British Ambassador to Sudan
- In office 2011–2015
- Monarch: Elizabeth II
- Preceded by: Nicholas Kay
- Succeeded by: Michael Aron

Personal details
- Born: Peter Harris Tibber September 7, 1956 (age 70)
- Children: Joachim Tibber
- Alma mater: University College, Oxford

= Peter Tibber =

British diplomat

Peter Tibber (born 7 September 1956) is a British diplomat, who was the British ambassador to Sudan from 2011 to 2015 and the British ambassador to Colombia from 2015 to 2019.

== Early life ==
Peter Harris Tibber was born on 7 September 1956. He is the son of Anthony Harris Tibber, a circuit judge. He was educated at Haberdashers’ Aske’s School, a private school in Elstree, Hertfordshire.
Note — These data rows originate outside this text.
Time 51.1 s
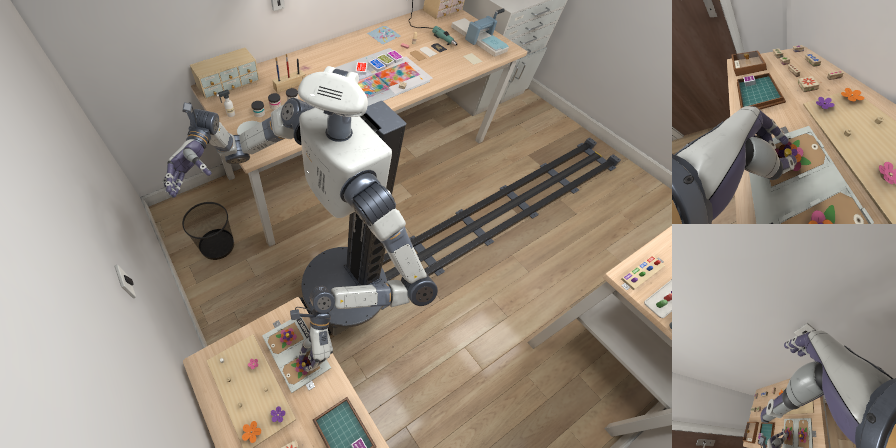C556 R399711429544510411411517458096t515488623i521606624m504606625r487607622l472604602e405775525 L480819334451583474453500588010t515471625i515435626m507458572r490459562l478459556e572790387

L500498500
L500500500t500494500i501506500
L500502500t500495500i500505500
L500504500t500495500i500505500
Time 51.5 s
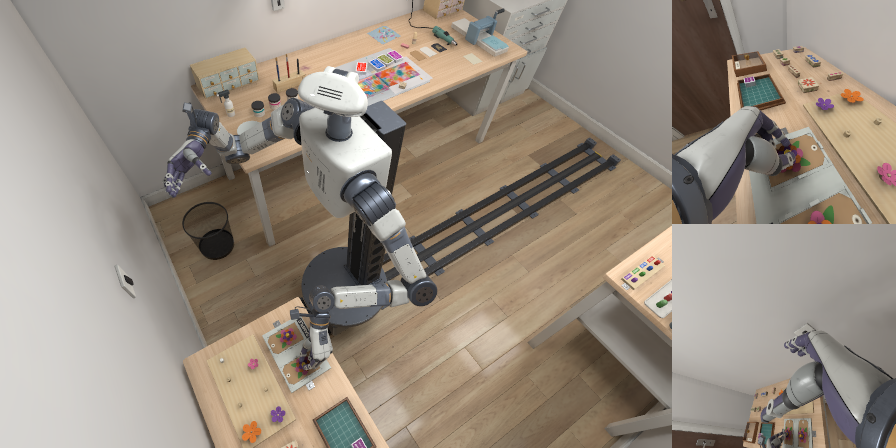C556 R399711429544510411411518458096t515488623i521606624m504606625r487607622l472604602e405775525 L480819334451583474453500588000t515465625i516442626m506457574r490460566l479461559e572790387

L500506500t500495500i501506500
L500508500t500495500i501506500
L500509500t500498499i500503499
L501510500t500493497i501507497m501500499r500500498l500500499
Tibber attended University College, Oxford and graduated with a degree in history in 1976.

== Career ==
=== Ambassador to Sudan ===
Tibber was the British ambassador to Sudan from 2011 to 2015.

=== Ambassador to Colombia ===
Tibber was the British ambassador to Colombia from 2015 to 2019.

In the 2020 Birthday Honours, he was appointed a Companion of the Order of St Michael and St George for "services to British foreign policy".

== Personal life ==
Tibber married Eve Levy-Huet in 1983.